>>151166940 (OP)
No it was just the shifting media landscape and western animation not being able to find ways around it. Broadcast weakened first which is why Saturday morning cartoons died. Then cable was a boon because all eyeballs were there on Disney, Nick and CN. Eventually that dried up too once everyone in America could access the internet/streaming. Even anime stopped playing on those channels when it became apparent no one was watching. The only reason anime took over broadcast was because it was cheaper to license and why pay to make original content when ratings are already on decline?

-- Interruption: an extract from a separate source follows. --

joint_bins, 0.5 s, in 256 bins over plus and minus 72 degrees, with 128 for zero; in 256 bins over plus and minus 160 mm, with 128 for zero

Now streaming is huge, but it's struggling because the big corpos aren't able to monetize content as well on it as on broadcast/cable. Plus, kids don't watch streaming as much unless it's for something they really like or can easily access such as Bluey and KPop Demon Hunters. Most kids watch YouTube which is why The Amazing Digital Circus and Murder Drones blew up.
If they want to revitalize animation, they need to put it where the eyeballs are. The industry also needs to appropriately consolidate because when there is YouTube, video games, TikTok, AI, whatever the fuck else, no one is gonna pay that much for like 10 ridiculously overpriced and barren of IP streaming services. It has to be on YouTube, TikTok, Prime Video, Netflix or Disney+, if it's not, your show isn't going anywhere. Simple as. Which means RIP most legacy cable and streaming companies. Too many options, not enough demand.